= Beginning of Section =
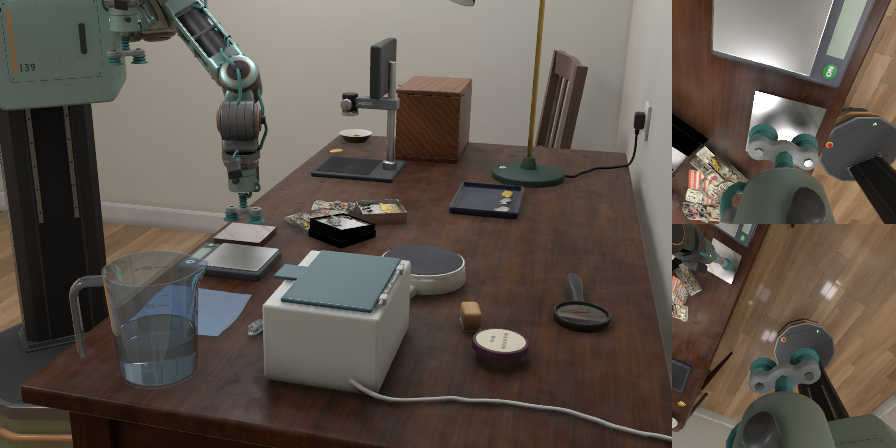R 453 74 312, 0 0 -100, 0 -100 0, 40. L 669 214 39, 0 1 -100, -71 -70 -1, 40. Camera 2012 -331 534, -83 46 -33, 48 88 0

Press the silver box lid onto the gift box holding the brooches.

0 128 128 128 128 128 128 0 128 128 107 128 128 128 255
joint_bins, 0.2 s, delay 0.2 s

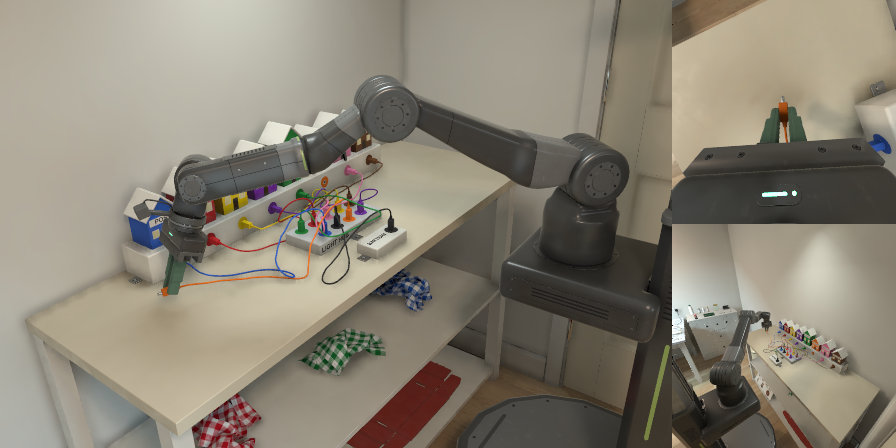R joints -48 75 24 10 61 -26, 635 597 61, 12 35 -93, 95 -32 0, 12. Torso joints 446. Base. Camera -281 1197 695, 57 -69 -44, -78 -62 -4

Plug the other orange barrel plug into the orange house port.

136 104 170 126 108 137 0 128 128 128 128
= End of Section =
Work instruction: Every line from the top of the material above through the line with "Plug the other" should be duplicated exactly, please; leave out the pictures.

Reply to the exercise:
R 453 74 312, 0 0 -100, 0 -100 0, 40. L 669 214 39, 0 1 -100, -71 -70 -1, 40. Camera 2012 -331 534, -83 46 -33, 48 88 0

Press the silver box lid onto the gift box holding the brooches.

0 128 128 128 128 128 128 0 128 128 107 128 128 128 255
joint_bins, 0.2 s, delay 0.2 s

R joints -48 75 24 10 61 -26, 635 597 61, 12 35 -93, 95 -32 0, 12. Torso joints 446. Base. Camera -281 1197 695, 57 -69 -44, -78 -62 -4

Plug the other orange barrel plug into the orange house port.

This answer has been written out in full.